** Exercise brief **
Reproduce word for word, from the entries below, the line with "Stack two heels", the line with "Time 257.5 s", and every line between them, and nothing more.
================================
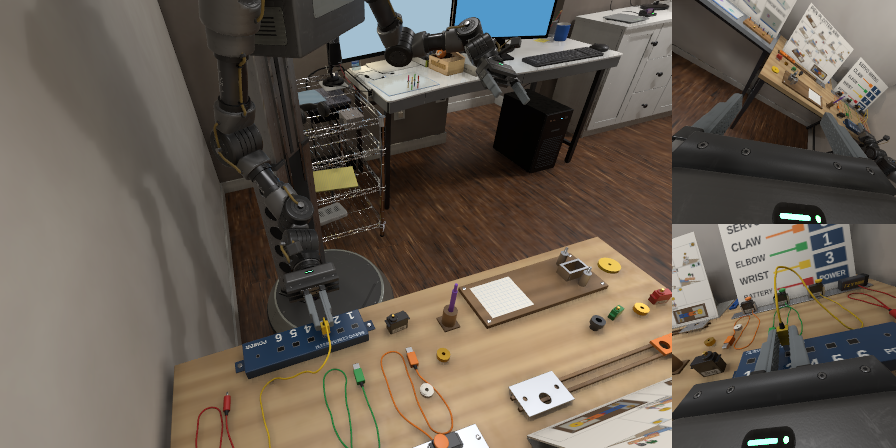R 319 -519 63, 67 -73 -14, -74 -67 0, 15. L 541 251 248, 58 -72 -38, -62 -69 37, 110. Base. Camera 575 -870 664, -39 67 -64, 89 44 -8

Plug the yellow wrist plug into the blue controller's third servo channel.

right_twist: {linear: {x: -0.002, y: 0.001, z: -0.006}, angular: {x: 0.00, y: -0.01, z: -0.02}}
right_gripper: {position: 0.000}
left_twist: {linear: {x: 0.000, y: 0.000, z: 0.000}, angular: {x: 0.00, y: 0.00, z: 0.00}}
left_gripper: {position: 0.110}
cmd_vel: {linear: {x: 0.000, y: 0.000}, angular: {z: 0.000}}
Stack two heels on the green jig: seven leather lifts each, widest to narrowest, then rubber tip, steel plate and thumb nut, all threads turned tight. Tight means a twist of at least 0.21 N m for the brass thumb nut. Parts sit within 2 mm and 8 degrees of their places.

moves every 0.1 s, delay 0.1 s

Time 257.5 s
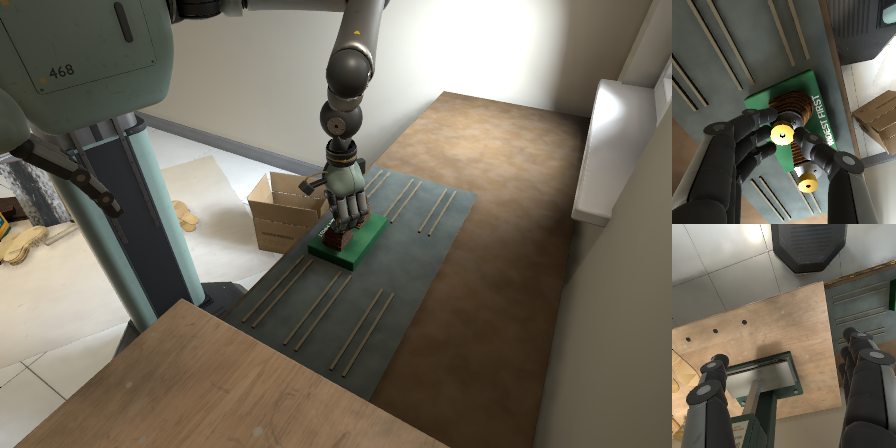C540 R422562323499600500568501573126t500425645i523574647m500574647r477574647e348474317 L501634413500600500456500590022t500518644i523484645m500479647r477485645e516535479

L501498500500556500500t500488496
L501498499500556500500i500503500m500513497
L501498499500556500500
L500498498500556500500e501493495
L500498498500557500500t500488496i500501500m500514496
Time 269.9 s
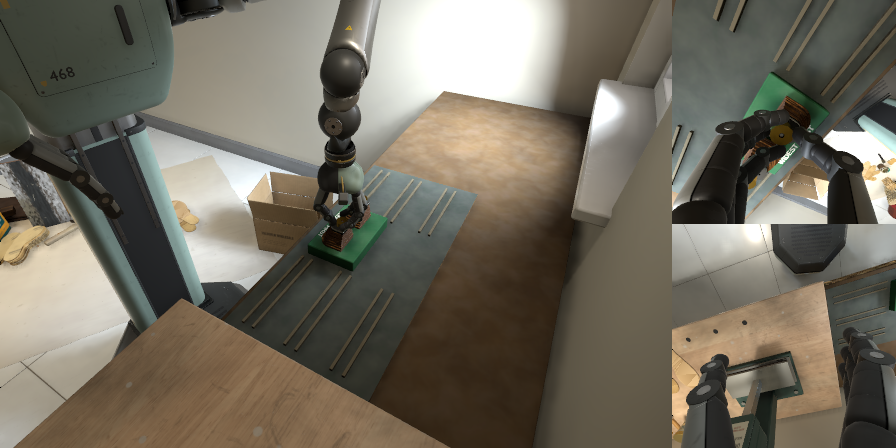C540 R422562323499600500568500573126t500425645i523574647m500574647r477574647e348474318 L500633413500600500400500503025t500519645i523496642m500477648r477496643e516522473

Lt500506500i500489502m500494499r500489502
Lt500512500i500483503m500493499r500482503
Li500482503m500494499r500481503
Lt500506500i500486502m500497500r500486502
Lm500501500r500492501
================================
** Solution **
Stack two heels on the green jig: seven leather lifts each, widest to narrowest, then rubber tip, steel plate and thumb nut, all threads turned tight. Tight means a twist of at least 0.21 N m for the brass thumb nut. Parts sit within 2 mm and 8 degrees of their places.

moves every 0.1 s, delay 0.1 s

Time 257.5 s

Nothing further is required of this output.